Sunday, May 31, 2015

The Trinity, Baptism, and Eternal Life

The Solemnity of the Most Holy Trinity, 2015:

The Solemnity of the Most Holy Trinity, 2015

By Deacon Lawrence N. Kaas
May 31, 2015

Today is Trinity Sunday, a Solemnity we celebrate throughout the Catholic world.

Our challenge is to try to put form to the idea of three persons in one God, the Father, the Son and the Holy Spirit. We are taught that the Father is the Creator, and at the Word of the Father we have His only Son, with the Love of the Father and Son we have the Holy Spirit. We are also taught that the three persons of God are One. By the way, if you can figure this all out give me a call cause I want to know.

Quite a number of years ago even before I was ordained I either read or heard of a hypothesis that makes sense. And have meditated much on this idea since. It goes something like this.

God, who created all things and has given each of us a body, whether that body is human, an animal's or even plant's. That gives us a good start, at the bottom of the Trinitarian ladder. This idea goes on to claim that each of us whether human, animal or plant are gifted with a soul. Now we might shudder a little bit but hear me out. By this hypothesis the soul gives form and animates the body. Here is where there becomes a distinction between humans and the rest of God's creation. For in order for us to hold to the idea of eternal life there has to be an intimate relationship with the Third Person of the Blessed Trinity, that is the Holy Spirit. It is the Spirit that gives life to the soul.

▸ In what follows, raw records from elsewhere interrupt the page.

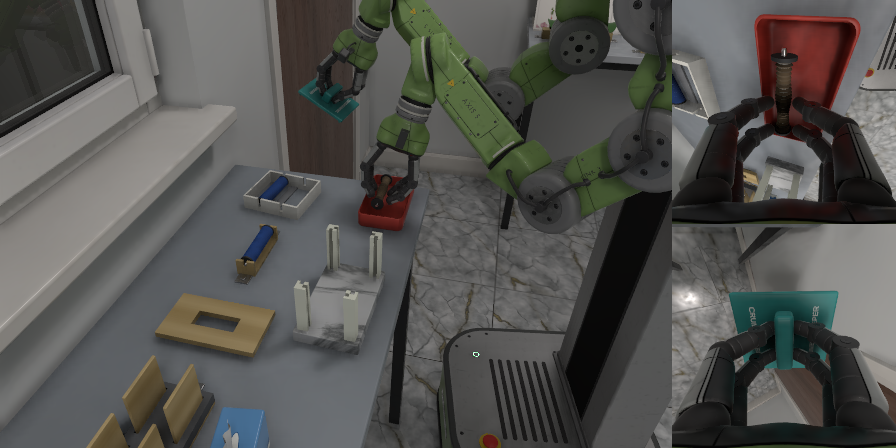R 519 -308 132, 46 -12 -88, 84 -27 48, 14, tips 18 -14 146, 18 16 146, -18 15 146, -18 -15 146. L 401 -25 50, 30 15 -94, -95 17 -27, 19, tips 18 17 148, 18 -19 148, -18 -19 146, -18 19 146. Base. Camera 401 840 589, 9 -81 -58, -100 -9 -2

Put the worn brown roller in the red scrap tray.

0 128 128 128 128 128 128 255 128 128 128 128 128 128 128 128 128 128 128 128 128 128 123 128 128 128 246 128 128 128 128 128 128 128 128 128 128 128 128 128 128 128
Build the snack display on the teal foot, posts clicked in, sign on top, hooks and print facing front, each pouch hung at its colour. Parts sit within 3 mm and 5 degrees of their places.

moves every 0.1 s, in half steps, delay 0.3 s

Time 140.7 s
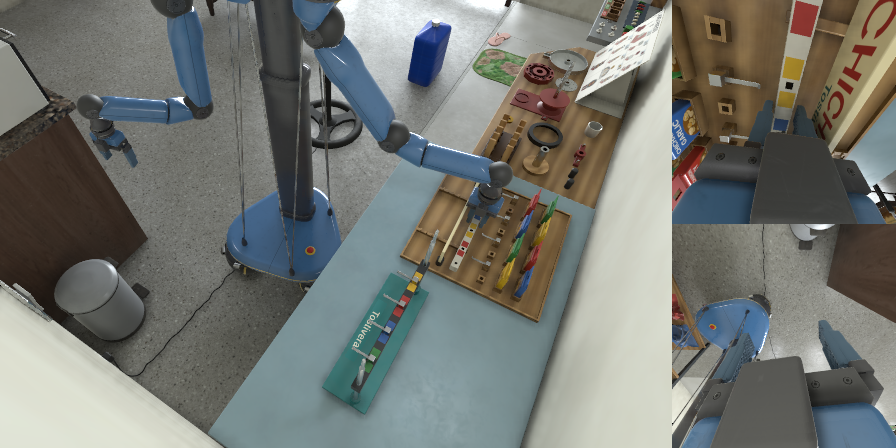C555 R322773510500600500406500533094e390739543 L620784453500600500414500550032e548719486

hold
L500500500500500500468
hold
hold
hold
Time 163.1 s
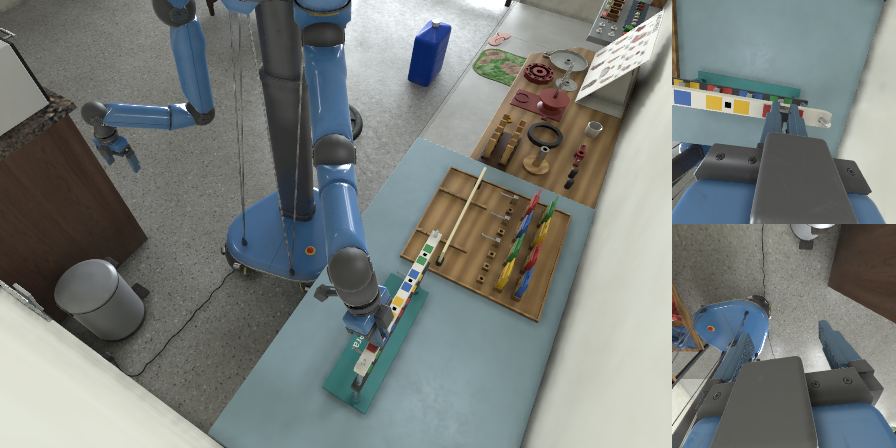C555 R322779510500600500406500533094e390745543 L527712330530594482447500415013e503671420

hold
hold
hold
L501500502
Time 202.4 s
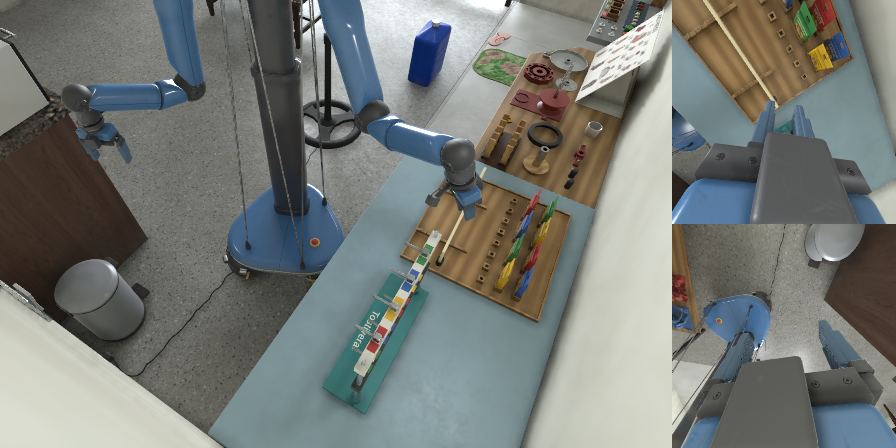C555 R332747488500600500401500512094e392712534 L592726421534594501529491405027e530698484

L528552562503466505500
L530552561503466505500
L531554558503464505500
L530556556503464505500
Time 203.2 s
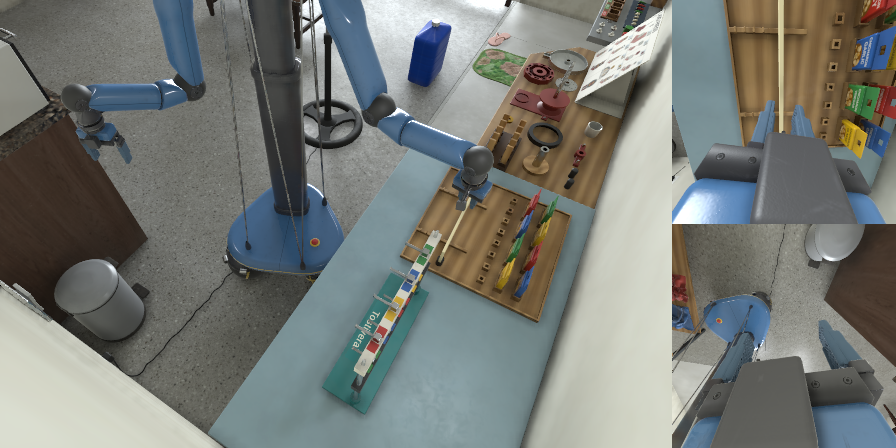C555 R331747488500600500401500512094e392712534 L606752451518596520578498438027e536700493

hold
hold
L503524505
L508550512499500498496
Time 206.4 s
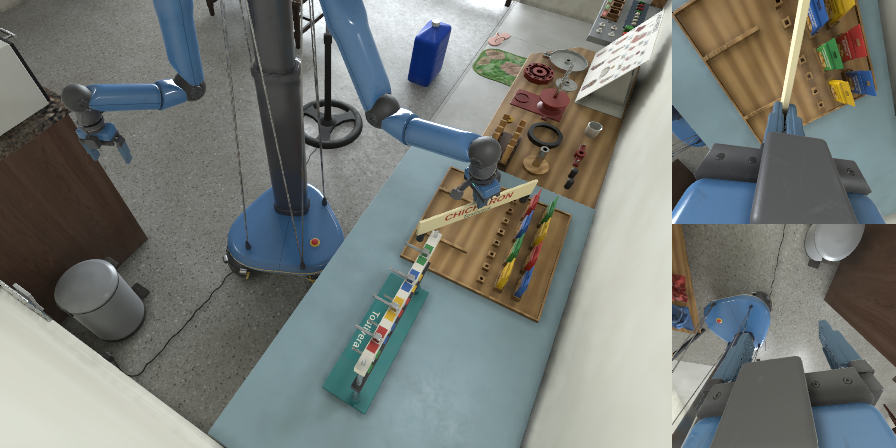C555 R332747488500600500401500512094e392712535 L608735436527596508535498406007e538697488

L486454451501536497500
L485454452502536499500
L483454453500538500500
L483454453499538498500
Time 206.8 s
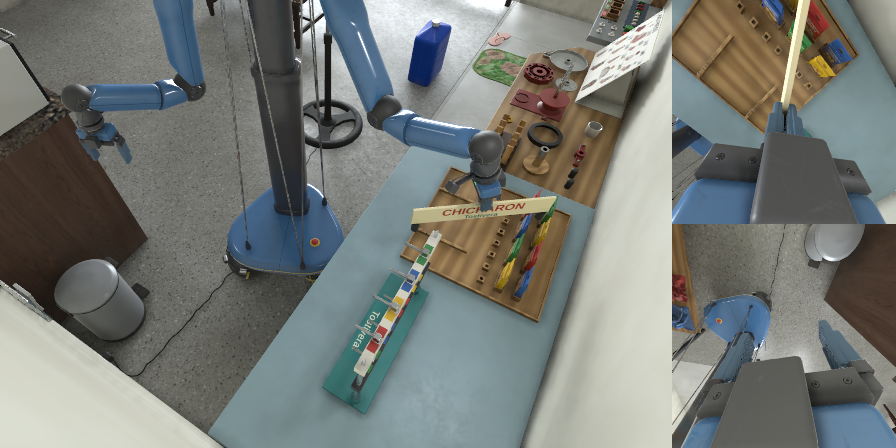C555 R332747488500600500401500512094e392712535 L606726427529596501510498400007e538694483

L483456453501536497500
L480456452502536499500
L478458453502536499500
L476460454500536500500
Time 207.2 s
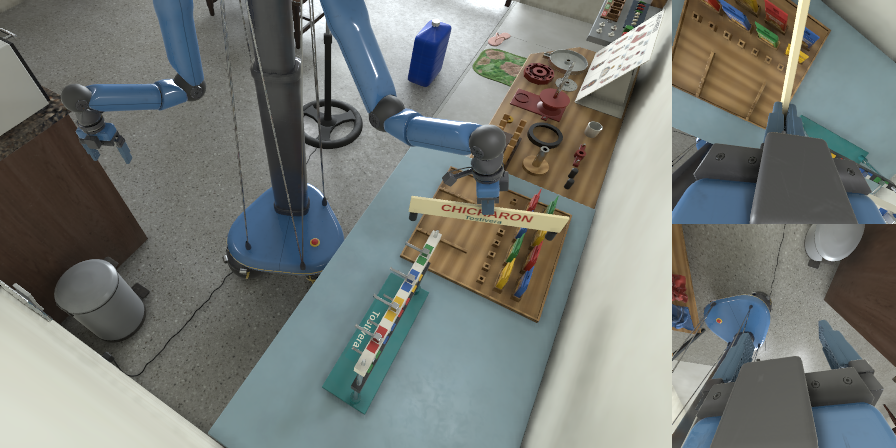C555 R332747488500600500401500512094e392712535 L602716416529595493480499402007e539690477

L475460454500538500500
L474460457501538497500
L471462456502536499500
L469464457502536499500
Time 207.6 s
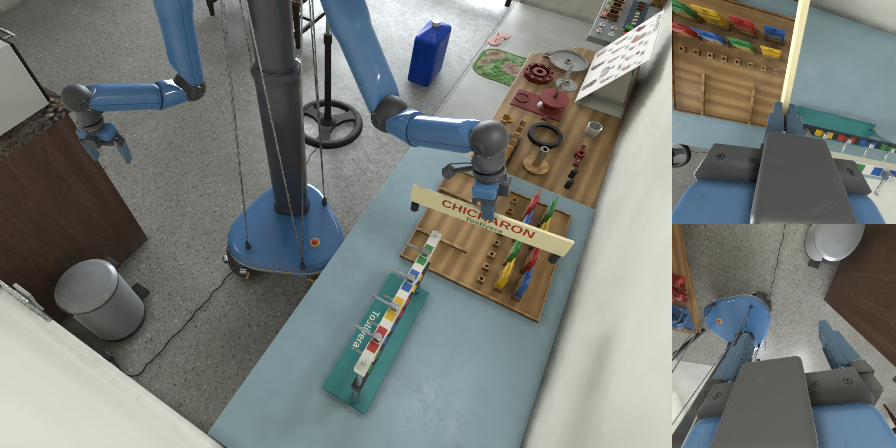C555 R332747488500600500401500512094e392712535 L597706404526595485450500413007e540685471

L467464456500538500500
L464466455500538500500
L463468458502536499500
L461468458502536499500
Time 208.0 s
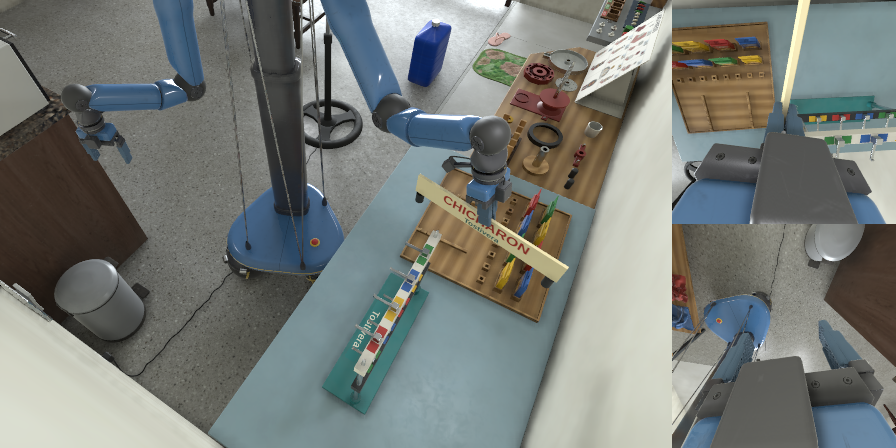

To clarify: every living thing on earth that has been created by Almighty God will completely return to dust, except the soul of man that has been gifted of the Holy Spirit. The final gift of the Holy Spirit given to man then is the restoration of his body at the end of the world.

I'm sure some of you already thinking, there is something missing? And you are right! The missing factor here is Baptism. In order to give eternal life to the soul one must be Baptized in the name of the Father and of the Son and of the Holy Spirit. The Sacrament of Baptism fills out this hypothesis that could easily be summed up again as: the body created by God is animated by the soul which is given life by the Holy Spirit.

A point to be made about baptism: when we are baptized we are made sons and daughters of the Father with the same hereditary right of his firstborn Son. The point here is to understand that this is our right, given by the sacrament, the right to everything that belongs to the son now belongs to the new baptized. That is Eternal Life. And of course it's good to remind the adult that it is sin that destroys this beautiful gift granted at baptism and can be restored by a good confession.

To my way of seeing things this completes the Trinitarian comparison between God's creation of man and his own Trinitarian life.

I'm not trying to tell you that this is the only way to look at our relationship with the Trinity but I think it's certainly worth our meditation!

So you all be Good, be Holy, preached the Gospel using Words and Holy Actions.

'Thank you' to Deacon Kaas, for letting me post his reflection here.